Auch die Bürgerfraktion wolle, dass noch in diesem Jahr der Haushalt beschlossen wird. Dass der Beschluss wie ursprünglich geplant am 22. November fällt, sei aber fraglich: „Bisher hat Rot-Grün-Rot noch nichts vorgelegt“, erklärte Finanzexperte Blümel, der zugleich Veränderungsbedarf sieht: 25 Euro pro Einwohner Budget für die Stadtteile seien mit ihm nicht zu machen, kündigte er an.

CDU-Fraktionsvorsitzender Jan Donhauser erklärte: „Wir müssen jetzt mit der neuen Situation umgehen.
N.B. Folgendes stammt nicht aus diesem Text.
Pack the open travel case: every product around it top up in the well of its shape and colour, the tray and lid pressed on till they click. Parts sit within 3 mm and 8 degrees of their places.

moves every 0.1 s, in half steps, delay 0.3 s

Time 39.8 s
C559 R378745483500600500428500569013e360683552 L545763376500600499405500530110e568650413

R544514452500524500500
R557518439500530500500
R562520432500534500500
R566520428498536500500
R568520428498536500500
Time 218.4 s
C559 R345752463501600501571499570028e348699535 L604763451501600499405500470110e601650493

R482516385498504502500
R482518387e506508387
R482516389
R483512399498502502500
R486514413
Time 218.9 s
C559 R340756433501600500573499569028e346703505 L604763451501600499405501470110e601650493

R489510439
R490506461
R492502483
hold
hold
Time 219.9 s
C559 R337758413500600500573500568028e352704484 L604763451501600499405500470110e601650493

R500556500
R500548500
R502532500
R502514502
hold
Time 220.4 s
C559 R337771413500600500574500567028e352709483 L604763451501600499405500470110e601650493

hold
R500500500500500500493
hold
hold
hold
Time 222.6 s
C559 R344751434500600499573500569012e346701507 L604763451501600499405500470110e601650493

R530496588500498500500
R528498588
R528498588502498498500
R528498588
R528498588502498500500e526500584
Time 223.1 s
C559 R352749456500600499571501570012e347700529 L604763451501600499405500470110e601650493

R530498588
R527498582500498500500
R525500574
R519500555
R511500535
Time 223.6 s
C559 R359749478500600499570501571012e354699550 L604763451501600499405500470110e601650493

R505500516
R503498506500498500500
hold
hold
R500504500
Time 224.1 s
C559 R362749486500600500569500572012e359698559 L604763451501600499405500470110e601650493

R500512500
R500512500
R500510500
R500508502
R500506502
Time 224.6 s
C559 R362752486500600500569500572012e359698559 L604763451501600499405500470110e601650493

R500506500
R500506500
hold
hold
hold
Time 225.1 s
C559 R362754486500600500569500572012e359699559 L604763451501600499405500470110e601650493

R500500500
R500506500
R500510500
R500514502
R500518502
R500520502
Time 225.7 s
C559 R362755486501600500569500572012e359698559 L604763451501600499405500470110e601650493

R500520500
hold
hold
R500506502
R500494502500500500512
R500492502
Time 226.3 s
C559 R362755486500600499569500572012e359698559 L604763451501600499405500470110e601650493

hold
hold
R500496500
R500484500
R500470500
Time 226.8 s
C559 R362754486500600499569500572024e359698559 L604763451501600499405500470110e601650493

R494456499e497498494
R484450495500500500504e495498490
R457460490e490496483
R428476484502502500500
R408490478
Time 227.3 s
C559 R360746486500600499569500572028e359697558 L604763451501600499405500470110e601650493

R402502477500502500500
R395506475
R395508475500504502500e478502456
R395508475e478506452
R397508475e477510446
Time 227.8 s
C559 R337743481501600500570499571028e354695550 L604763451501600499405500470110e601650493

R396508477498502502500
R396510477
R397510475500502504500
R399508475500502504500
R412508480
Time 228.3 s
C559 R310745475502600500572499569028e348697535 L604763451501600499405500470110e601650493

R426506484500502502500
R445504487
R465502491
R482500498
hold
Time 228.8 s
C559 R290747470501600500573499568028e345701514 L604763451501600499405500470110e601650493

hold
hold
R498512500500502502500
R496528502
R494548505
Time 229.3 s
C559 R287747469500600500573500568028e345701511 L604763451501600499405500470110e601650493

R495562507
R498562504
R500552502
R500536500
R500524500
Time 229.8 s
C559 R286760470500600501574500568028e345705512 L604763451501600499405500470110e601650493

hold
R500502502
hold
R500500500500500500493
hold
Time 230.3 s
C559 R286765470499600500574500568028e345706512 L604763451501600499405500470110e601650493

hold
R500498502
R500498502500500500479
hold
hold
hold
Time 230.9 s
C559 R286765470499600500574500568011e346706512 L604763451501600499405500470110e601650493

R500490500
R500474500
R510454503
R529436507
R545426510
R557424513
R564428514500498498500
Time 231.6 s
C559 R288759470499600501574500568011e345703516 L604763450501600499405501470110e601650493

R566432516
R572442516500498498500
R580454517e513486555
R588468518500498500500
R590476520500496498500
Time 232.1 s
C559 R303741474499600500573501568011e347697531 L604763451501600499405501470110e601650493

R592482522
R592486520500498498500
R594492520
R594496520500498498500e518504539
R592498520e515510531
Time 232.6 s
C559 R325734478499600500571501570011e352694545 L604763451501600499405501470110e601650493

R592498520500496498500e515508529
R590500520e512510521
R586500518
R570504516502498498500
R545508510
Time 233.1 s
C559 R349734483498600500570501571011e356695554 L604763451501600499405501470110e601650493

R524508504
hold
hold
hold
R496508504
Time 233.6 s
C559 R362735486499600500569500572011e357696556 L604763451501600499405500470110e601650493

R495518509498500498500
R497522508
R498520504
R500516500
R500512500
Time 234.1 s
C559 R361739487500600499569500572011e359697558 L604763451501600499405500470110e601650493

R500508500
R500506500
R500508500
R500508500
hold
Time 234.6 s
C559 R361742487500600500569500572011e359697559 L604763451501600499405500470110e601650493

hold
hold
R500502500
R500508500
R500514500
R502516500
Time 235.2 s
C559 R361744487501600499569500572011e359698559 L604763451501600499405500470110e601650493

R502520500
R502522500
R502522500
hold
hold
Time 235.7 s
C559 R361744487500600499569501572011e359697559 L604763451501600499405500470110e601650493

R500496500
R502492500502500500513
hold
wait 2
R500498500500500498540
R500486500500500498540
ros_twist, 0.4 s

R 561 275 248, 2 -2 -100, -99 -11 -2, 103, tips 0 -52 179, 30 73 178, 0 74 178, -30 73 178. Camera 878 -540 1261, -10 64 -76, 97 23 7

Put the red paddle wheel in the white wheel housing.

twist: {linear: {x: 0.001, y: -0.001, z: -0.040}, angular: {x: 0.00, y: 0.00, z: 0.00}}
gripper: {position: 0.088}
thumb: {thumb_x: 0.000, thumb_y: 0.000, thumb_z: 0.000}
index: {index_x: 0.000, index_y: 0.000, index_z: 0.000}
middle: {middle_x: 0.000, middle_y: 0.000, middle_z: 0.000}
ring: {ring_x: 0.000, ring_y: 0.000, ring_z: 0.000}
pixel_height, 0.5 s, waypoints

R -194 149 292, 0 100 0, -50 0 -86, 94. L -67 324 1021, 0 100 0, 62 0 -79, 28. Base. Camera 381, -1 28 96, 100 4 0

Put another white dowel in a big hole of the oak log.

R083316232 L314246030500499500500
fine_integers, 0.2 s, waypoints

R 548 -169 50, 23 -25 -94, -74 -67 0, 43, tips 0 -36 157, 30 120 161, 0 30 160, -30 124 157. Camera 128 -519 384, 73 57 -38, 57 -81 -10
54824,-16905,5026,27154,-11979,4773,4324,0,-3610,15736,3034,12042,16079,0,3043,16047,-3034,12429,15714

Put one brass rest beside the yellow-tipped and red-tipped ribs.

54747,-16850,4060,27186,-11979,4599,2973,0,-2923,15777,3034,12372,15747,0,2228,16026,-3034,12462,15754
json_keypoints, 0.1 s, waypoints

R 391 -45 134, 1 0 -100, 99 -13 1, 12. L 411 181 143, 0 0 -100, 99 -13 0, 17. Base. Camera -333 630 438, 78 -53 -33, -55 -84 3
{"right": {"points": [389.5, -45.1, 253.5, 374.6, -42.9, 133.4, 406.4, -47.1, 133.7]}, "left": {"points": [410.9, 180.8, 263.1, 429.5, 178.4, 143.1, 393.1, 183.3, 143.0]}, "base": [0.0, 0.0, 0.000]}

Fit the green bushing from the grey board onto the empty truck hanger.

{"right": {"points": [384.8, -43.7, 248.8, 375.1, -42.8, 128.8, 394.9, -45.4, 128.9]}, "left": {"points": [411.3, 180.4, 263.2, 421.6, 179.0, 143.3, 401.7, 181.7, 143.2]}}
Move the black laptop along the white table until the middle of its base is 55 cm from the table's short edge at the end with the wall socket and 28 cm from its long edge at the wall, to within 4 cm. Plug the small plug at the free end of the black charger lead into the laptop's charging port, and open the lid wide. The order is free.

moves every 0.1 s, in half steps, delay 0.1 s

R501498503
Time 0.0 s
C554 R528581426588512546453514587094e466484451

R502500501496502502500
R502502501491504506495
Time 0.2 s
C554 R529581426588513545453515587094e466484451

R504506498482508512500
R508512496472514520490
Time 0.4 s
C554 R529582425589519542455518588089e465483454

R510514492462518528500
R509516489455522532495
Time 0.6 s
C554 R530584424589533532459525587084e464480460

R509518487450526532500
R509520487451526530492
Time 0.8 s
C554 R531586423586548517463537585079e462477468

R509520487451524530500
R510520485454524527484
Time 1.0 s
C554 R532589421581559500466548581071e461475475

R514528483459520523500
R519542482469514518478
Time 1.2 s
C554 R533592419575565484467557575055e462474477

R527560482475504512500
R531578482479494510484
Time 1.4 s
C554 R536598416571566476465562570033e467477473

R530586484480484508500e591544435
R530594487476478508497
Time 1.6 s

Wir sind als größte Fraktion im Stadtrat bereit, Gespräche zu führen.“ Linke-Fraktionsgeschäftsführer Thomas Feske sprach von einem „Rachefeldzug“ dreier Stadträte, die das Vertrauen der SPD verloren hätten, gegen ihre Partei. „Dies ist verantwortungslos.“ Grünen-Fraktionsvorsitzende Christiane Filius-Jehne wies darauf hin, dass Rot-Grün-Rot die stärkste politische Kraft im Stadtrat bleibt: „Oder will jemand mit Nazis und AfD einen Haushalt beschließen?“ Mit-Fraktionsvorsitzender Thomas Löser erklärte, er bedauere den Schritt und hoffe, dass es keinen Stillstand in Dresden gebe.

„Wir bedauern, dass alle drei aus verletzen Eitelkeiten die gemeinsame sozialdemokratische Sacharbeit für Dresden verlassen haben. Die sechs Mitglieder der SPD-Fraktion werden das sozialdemokratische Programm weiter und mit noch mehr Kraft verfolgen“, erklärte der SPD-Fraktionsvorstand. Die SPD habe bei der Aufstellung der Spitzenkandidaten für die Kommunalwahl die richtige Entscheidung getroffen.